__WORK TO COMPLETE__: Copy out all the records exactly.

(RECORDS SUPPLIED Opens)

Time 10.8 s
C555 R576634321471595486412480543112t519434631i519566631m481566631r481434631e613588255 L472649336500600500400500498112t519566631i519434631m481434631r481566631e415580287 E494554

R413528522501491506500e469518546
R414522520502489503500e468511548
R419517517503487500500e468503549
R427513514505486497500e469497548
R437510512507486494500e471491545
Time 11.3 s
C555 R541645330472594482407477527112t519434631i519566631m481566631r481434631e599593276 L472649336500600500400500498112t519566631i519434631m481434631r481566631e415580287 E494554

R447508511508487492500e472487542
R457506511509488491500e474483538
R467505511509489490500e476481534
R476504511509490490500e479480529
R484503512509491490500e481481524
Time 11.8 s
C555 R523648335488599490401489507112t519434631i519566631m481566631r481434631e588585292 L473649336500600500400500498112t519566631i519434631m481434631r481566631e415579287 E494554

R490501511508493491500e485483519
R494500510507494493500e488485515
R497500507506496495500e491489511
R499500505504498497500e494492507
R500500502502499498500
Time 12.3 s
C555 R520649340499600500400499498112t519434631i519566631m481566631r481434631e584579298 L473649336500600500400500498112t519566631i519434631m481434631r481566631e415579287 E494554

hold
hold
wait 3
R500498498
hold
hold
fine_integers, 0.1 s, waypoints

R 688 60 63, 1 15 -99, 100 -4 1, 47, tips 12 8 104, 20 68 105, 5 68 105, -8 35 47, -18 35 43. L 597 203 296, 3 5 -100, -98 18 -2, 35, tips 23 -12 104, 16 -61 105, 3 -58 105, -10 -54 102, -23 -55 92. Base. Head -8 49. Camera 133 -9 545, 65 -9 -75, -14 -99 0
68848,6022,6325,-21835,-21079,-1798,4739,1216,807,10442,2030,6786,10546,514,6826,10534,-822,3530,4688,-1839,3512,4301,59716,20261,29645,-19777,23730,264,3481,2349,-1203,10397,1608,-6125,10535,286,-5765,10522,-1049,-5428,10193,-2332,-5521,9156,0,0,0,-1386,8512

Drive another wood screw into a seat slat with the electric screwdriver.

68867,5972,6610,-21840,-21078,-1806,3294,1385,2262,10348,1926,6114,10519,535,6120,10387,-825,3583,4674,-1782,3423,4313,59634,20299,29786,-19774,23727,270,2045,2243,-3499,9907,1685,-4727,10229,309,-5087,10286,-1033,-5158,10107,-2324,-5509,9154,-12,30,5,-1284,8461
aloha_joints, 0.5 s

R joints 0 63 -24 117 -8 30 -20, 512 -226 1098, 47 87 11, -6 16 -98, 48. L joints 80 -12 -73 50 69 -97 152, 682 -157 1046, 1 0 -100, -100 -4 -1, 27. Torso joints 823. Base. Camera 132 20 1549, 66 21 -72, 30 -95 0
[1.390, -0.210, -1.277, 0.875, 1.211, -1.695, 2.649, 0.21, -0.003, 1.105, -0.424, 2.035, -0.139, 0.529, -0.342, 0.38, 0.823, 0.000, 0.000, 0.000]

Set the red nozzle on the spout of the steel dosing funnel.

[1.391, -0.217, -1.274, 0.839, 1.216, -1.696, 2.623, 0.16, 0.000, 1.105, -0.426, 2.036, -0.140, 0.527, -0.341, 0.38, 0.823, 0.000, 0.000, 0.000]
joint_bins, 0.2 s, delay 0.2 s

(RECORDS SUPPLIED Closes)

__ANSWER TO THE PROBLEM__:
Time 10.8 s
C555 R576634321471595486412480543112t519434631i519566631m481566631r481434631e613588255 L472649336500600500400500498112t519566631i519434631m481434631r481566631e415580287 E494554

R413528522501491506500e469518546
R414522520502489503500e468511548
R419517517503487500500e468503549
R427513514505486497500e469497548
R437510512507486494500e471491545
Time 11.3 s
C555 R541645330472594482407477527112t519434631i519566631m481566631r481434631e599593276 L472649336500600500400500498112t519566631i519434631m481434631r481566631e415580287 E494554

R447508511508487492500e472487542
R457506511509488491500e474483538
R467505511509489490500e476481534
R476504511509490490500e479480529
R484503512509491490500e481481524
Time 11.8 s
C555 R523648335488599490401489507112t519434631i519566631m481566631r481434631e588585292 L473649336500600500400500498112t519566631i519434631m481434631r481566631e415579287 E494554

R490501511508493491500e485483519
R494500510507494493500e488485515
R497500507506496495500e491489511
R499500505504498497500e494492507
R500500502502499498500
Time 12.3 s
C555 R520649340499600500400499498112t519434631i519566631m481566631r481434631e584579298 L473649336500600500400500498112t519566631i519434631m481434631r481566631e415579287 E494554

hold
hold
wait 3
R500498498
hold
hold
fine_integers, 0.1 s, waypoints

R 688 60 63, 1 15 -99, 100 -4 1, 47, tips 12 8 104, 20 68 105, 5 68 105, -8 35 47, -18 35 43. L 597 203 296, 3 5 -100, -98 18 -2, 35, tips 23 -12 104, 16 -61 105, 3 -58 105, -10 -54 102, -23 -55 92. Base. Head -8 49. Camera 133 -9 545, 65 -9 -75, -14 -99 0
68848,6022,6325,-21835,-21079,-1798,4739,1216,807,10442,2030,6786,10546,514,6826,10534,-822,3530,4688,-1839,3512,4301,59716,20261,29645,-19777,23730,264,3481,2349,-1203,10397,1608,-6125,10535,286,-5765,10522,-1049,-5428,10193,-2332,-5521,9156,0,0,0,-1386,8512

Drive another wood screw into a seat slat with the electric screwdriver.

68867,5972,6610,-21840,-21078,-1806,3294,1385,2262,10348,1926,6114,10519,535,6120,10387,-825,3583,4674,-1782,3423,4313,59634,20299,29786,-19774,23727,270,2045,2243,-3499,9907,1685,-4727,10229,309,-5087,10286,-1033,-5158,10107,-2324,-5509,9154,-12,30,5,-1284,8461
aloha_joints, 0.5 s

R joints 0 63 -24 117 -8 30 -20, 512 -226 1098, 47 87 11, -6 16 -98, 48. L joints 80 -12 -73 50 69 -97 152, 682 -157 1046, 1 0 -100, -100 -4 -1, 27. Torso joints 823. Base. Camera 132 20 1549, 66 21 -72, 30 -95 0
[1.390, -0.210, -1.277, 0.875, 1.211, -1.695, 2.649, 0.21, -0.003, 1.105, -0.424, 2.035, -0.139, 0.529, -0.342, 0.38, 0.823, 0.000, 0.000, 0.000]

Set the red nozzle on the spout of the steel dosing funnel.

[1.391, -0.217, -1.274, 0.839, 1.216, -1.696, 2.623, 0.16, 0.000, 1.105, -0.426, 2.036, -0.140, 0.527, -0.341, 0.38, 0.823, 0.000, 0.000, 0.000]
joint_bins, 0.2 s, delay 0.2 s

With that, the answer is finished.